Facebook and Google have both taken an increasingly privacy-agnostic view of the world, with Facebook being a far worse offender. My personal opinion of why is that the more information they can make publicly available the more they have the index, which means the more time you'll spend time on their sites. This means they'll have more content to target ads around and more page views for eyeballs on ads. No one would admit this if it were true, but I don't see any other good reason for trying to actively take people's privacy away. I'm one of these people who doesn't post super private stuff online because I know that the Internet is inherently insecure and only trust a few very specific sites, which does not include Facebook, so I don't personally find this to be a big deal but I understand the big picture of why it is.

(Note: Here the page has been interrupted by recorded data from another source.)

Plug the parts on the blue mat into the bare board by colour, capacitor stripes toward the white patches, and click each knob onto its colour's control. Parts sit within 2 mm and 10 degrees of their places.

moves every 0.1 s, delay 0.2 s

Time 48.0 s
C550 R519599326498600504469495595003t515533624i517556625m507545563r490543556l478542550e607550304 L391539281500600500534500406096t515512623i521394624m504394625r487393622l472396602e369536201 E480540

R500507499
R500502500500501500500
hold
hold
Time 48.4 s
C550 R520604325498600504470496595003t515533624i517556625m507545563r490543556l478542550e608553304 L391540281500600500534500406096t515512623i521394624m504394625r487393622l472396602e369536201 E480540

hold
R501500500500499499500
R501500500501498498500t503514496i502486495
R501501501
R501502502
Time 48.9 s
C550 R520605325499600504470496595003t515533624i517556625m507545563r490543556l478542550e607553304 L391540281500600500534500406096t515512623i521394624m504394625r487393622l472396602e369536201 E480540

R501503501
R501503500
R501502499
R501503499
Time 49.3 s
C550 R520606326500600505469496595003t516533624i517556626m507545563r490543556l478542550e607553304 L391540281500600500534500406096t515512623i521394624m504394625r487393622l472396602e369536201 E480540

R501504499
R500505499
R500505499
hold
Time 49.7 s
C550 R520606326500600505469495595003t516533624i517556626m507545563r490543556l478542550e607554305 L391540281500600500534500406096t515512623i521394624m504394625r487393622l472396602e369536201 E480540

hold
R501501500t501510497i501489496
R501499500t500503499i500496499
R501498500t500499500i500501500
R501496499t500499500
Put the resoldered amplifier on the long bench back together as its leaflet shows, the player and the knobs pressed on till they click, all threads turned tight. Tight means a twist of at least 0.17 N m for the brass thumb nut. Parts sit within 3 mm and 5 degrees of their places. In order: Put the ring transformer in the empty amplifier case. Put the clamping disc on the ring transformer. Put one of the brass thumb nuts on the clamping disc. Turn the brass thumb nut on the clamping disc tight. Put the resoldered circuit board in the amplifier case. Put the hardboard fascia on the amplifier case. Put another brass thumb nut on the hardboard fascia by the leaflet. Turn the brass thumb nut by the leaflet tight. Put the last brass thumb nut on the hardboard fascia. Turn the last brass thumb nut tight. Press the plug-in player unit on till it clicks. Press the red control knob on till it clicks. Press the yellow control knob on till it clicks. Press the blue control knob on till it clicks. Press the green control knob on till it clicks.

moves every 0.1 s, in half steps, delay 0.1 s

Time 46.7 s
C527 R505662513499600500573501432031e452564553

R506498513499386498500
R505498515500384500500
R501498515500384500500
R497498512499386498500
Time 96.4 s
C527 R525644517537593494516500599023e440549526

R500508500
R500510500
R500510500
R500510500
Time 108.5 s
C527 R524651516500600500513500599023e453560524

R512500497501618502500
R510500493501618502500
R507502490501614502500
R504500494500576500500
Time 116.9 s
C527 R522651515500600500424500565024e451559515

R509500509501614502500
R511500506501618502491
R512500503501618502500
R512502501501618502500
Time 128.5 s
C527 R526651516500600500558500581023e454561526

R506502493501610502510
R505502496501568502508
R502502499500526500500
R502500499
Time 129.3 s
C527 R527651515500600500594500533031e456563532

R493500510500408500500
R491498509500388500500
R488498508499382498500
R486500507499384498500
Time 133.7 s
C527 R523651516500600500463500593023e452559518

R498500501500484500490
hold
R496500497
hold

I'll give Facebook one thing though, Mark Zuckerberg's profile and pictures are largely available for anyone to see and he claims this was on purpose. At least they're not being wholly hypocritical, just deceptive.
Alright, it's time to wrap up. Here's what I didn't have time to talk about more:
Google acquired DocVerse, which allows users to collaborate over Microsoft Office documents. Looks like they're trying to take on Office 2010's online services head-on, but I am skeptical that they'll succeed.
Google also launched Google Goggles, a visual search application for Android. It looks cool, but computer vision has only come so far that I imagine it's not super accurate. Still, it's pretty cool.
Congress is coming down on a huge Internet scam that many online retailers are complicit in: post-transaction deals that end up scamming you out of a lot of money. You should check out what retailers are doing this and boycott them, but I'm proud to say that Amazon is not one of them.
This is a hilarious graphic on how different OS users see other operating systems.
If you're looking for inspiration on transforming your office, this is a really fun look at some of the best ones of the year.
Google launched Vevo, a YouTube spinoff for music videos. I had a lot of technical issues with it at launch so I haven't played with it much, but it's linked to from any legal music videos on YouTube.
Java 7 is slated to be available next year and it has several cool features to boot including first-class language support for collections and automatic resource management as the most impressive improvements. I cannot wait to get my hands on it.
If you have Chrome or IE envy in your Firefox browser, this is a pretty impressive list of add-ons to simulate the high points of competing browers.
I laughed so much while reading this list of hilarious WiFi SSIDs that I couldn't help but plug it. Some of them are really quite creative.
Have a Merry Christmas everyone! I'll try to get something else up before the new year!